This application requests continued support for basic and clinical studies of the human plasma protein C pathway, a pathway that provides one of the body's major natural anticoagulant mechanisms. The long-term objective of the principal investigator is to study molecules and mechanisms that regulate thrombosis and hemostasis. Work supported by this grant led to discovery of homozygous and heterozygous protein C deficiency and protein S deficiency associated with hereditary venous thrombotic disease. Other work showed that inactivation of Factors V and VIII in plasma and neutralization of plasminogen activator inhibitor by activated protein C explain its anticoagulant and profibrinolytic properties.

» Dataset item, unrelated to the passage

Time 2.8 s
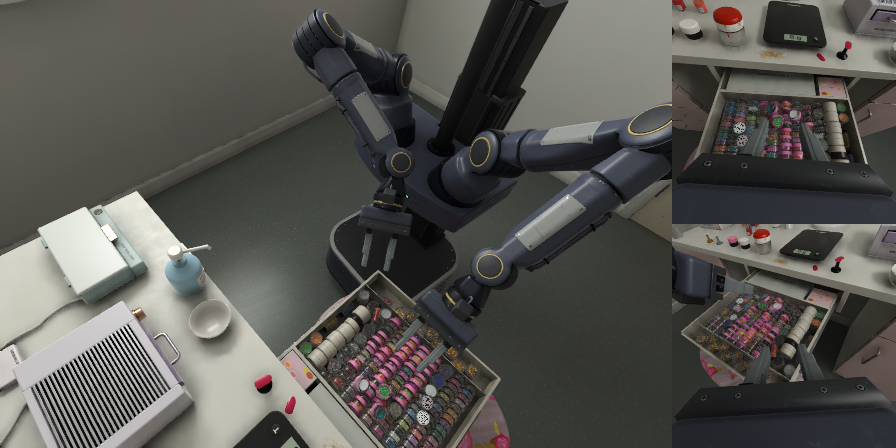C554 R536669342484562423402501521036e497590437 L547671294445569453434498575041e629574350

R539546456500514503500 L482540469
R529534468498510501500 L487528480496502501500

Protein S and protein S binding protein (PSBP) are cofactor enhancing activated protein C activity.
The specific aims of this grant are concerned with defining further the mechanisms of actions of activated protein C, protein S, and PSBP as anticoagulant and profibrinolytic agents and studying plasma and urinary protein C inhibitors that downregulate the protein C pathway by complexing with activated protein C and identifying the protein C gene defects responsible for its deficiency.

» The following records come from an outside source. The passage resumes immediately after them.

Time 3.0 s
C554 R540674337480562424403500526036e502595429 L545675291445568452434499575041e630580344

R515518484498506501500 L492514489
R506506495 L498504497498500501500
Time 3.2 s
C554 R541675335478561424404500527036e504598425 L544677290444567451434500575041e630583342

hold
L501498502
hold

Other aims i nclude clinical studies of PSBP and protein C inhibitor to prove the hypotheses that hereditary PSBP deficiency is associated with thrombophilia, that plasma concentrations of PSBP:Protein S complexes determine the clinical tendency to thrombosis in protein S deficient patients, and that protein C inhibitor deficiency is associated with a bleeding diathesis. Moreover, functional and immunologic measurements of the protein C pathway proteins in over 400 patients with protein C or protein S deficiency as well as in other patient groups at high risk for venous thrombosis will be made in order to find correlations between levels of certain molecular species and thrombotic manifestations or protection from thrombosis. It is anticipated that further clinical insights will follow new molecular insights and that information will be obtained concerning the potential utility of protein C, protein S, or PSBP as new therapeutic antithrombotic agents.